Cumulus Networks doesn't remove this LSA, so it will be naturally aged out.

RN-199 (CM-2624)
When a Quagga route-map is modified, the switch could use the partial map before edits are completed

Cumulus VX triggers a route-map update before the user finishes editing the route map, resulting in an incorrect route map being used. The route-map update trigger should only occur when user finishes editing the map.

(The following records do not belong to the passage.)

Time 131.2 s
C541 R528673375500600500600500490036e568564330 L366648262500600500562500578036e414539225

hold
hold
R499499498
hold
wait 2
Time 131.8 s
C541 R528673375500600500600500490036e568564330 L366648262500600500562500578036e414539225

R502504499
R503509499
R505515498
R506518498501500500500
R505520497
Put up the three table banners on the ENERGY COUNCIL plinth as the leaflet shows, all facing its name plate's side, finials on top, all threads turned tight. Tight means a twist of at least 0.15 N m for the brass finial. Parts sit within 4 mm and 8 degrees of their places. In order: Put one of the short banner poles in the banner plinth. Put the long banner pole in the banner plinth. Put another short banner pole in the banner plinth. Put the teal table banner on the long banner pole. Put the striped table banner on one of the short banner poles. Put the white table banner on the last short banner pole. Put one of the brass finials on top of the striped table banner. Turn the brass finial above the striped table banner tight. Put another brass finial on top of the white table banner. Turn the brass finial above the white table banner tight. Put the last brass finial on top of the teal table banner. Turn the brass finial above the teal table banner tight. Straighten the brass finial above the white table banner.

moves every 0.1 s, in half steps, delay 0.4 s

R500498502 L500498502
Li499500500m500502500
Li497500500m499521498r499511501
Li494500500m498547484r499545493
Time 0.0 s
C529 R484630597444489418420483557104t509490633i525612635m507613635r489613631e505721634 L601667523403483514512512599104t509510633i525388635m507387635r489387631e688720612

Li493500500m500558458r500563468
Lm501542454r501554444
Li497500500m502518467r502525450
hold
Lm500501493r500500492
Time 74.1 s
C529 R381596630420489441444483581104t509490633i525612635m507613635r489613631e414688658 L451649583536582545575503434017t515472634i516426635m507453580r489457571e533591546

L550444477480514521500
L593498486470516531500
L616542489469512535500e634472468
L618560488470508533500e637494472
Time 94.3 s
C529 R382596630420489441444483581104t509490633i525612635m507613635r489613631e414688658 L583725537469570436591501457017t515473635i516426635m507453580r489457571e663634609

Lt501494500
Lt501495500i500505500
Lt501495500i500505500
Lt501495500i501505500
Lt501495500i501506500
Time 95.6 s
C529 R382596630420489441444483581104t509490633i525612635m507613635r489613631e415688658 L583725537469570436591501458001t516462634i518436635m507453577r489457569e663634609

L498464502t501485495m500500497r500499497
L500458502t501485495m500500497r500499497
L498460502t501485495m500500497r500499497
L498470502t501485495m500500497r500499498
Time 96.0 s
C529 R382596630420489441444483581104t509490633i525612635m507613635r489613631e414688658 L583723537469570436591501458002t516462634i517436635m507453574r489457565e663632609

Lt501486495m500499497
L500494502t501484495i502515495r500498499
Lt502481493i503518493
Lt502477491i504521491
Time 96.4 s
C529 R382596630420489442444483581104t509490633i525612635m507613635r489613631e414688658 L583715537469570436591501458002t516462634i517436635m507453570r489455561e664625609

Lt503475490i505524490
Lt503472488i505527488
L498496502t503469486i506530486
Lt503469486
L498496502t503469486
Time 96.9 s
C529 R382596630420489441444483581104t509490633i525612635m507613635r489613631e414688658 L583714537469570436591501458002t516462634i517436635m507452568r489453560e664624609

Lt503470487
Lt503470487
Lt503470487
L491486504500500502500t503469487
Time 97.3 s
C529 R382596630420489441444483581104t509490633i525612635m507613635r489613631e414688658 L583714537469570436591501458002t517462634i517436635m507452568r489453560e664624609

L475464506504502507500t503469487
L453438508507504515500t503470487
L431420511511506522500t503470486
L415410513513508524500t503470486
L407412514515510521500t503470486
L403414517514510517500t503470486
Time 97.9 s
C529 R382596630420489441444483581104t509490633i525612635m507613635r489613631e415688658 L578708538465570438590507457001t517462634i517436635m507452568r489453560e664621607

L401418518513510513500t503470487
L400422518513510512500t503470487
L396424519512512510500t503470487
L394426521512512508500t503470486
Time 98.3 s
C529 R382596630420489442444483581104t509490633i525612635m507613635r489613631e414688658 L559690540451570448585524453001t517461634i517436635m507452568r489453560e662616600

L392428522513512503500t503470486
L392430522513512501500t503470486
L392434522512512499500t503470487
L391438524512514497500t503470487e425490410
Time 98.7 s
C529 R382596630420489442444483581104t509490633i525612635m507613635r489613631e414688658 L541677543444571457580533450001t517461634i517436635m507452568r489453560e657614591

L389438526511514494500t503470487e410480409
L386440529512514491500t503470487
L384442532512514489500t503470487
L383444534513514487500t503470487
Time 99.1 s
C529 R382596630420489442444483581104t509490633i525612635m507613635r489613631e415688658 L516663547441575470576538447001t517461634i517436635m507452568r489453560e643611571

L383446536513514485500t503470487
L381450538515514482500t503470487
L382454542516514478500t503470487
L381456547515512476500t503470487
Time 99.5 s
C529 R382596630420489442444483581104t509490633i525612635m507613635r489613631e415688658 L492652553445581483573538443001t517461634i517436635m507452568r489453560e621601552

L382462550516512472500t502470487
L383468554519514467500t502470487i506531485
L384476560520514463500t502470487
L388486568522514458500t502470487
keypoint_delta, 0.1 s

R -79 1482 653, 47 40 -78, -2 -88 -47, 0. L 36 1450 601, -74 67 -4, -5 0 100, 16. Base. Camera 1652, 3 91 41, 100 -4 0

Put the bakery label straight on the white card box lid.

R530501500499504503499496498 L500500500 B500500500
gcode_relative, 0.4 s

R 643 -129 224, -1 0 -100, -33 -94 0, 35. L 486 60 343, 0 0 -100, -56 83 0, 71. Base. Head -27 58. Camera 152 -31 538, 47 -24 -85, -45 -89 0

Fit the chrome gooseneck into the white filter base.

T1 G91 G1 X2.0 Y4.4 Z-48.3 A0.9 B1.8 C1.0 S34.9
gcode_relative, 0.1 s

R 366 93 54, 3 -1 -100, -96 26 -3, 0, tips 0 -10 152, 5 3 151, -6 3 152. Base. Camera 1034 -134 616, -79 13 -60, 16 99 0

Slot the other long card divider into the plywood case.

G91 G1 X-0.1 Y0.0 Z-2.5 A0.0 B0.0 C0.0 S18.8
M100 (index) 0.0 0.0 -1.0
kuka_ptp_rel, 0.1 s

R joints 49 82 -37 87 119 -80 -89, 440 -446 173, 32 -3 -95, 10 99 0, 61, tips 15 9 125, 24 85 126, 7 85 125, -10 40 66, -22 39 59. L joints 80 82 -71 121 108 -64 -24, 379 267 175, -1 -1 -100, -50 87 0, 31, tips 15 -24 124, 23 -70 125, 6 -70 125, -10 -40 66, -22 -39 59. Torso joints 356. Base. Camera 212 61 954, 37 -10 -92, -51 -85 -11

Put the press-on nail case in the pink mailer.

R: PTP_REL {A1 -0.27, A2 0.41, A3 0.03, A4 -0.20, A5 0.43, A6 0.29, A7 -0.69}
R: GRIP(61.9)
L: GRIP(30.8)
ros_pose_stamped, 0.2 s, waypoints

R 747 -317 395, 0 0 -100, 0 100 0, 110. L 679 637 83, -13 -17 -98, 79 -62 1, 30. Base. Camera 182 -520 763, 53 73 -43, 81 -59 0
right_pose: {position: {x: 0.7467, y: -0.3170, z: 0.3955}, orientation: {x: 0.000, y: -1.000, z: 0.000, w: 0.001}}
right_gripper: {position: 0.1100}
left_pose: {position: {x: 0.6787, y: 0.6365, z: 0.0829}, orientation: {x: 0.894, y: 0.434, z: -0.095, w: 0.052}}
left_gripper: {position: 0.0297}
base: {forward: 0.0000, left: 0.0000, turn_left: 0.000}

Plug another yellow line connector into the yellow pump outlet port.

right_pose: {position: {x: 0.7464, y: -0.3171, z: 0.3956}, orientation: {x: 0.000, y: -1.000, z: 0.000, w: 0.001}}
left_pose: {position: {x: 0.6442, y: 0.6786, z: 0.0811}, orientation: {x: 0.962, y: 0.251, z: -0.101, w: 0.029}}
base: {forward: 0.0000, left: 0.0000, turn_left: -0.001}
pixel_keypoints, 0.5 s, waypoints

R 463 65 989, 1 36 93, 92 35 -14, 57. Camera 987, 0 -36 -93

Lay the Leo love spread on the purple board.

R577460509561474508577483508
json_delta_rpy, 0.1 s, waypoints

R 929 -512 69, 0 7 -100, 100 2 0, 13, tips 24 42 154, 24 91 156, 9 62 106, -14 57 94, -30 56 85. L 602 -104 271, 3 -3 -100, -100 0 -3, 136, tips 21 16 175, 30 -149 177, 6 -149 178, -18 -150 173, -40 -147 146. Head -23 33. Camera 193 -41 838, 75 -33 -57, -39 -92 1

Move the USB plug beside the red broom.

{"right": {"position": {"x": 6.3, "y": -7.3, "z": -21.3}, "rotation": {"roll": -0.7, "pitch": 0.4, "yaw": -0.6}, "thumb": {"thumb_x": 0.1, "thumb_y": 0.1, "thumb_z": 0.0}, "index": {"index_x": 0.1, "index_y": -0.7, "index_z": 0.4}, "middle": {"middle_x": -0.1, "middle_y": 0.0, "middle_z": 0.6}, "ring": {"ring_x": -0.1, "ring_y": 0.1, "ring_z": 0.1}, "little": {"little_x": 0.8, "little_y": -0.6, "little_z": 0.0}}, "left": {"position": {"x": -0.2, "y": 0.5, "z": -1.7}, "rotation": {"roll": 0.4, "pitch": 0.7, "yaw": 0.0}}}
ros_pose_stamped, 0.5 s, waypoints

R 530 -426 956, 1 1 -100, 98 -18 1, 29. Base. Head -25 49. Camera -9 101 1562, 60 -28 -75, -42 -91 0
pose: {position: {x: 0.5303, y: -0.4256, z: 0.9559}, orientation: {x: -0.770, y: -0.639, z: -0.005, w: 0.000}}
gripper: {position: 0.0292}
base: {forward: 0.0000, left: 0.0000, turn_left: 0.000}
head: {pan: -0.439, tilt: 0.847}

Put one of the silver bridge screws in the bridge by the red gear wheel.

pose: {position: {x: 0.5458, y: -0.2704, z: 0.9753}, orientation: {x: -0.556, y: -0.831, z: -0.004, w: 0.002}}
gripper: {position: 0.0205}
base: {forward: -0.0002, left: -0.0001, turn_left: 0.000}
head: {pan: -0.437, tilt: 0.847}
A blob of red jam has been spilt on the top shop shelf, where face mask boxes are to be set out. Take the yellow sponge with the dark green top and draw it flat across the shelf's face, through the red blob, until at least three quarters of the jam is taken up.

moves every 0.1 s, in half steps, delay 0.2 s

Cumulus Networks is working to fix this issue.


RN-221 (CM-4501)
BGP graceful restart, including helper mode, not fully supported If you encounter issues with this, please submit a support request and include the output from cl-support with your ticket.

RN-227 (CM-3388)
BGP dynamic capability is not supported BGP peer sessions with dynamic capability are not supported under any version of Cumulus VX at this time.

RN-322 (CM-7387)
Interfaces disabled using iproute2 become enabled after restarting Quagga By default, all interfaces have a "no shutdown" associated with them in Quagga. Thus, when you restart Quagga, it enables the interfaces. This is expected behavior in Quagga. There is no workaround at this time.

RN-327 (CM-4290)
Changing the route-map parameter of the redistribute command in OSPF and BGP doesn't affect the state of the resulting redistribution in those protocols

To work around this issue, remove any old redistribute command configurations before adding a new one with or without route-map as a parameter.

For example, if OSPF has a redistribute configuration such as redistribute bgp route-map redist-map-name, you would enable redistribution without a route-map by following these steps in OSPF configuration mode:

  1. no redistribute bgp
  2. redistribute bgp

You would perform a similar sequence of commands for redistribution changes in BGP as well.


RN-351 (CM-7829)
Installing LNV

The LNV packages are not installed when you upgrade Cumulus VX. You can get the latest version of LNV for this release of Cumulus VX by installing the LNV packages for the registration and service node daemons using apt-get install vxfld-vxrd and/or apt-get install vxfld-vxsnd, depending upon how you intend to use LNV.


RN-355 (CM-7994)
OSPFv2 Area ID being implicitly translated from Integer format to dotted decimal format

While OSPF area ID configuration in Quagga allows for the value to be specified in either dotted decimal format, or as an integer, values specified as an integer will be converted into dotted decimal format when displayed, causing potential confusion for the operator.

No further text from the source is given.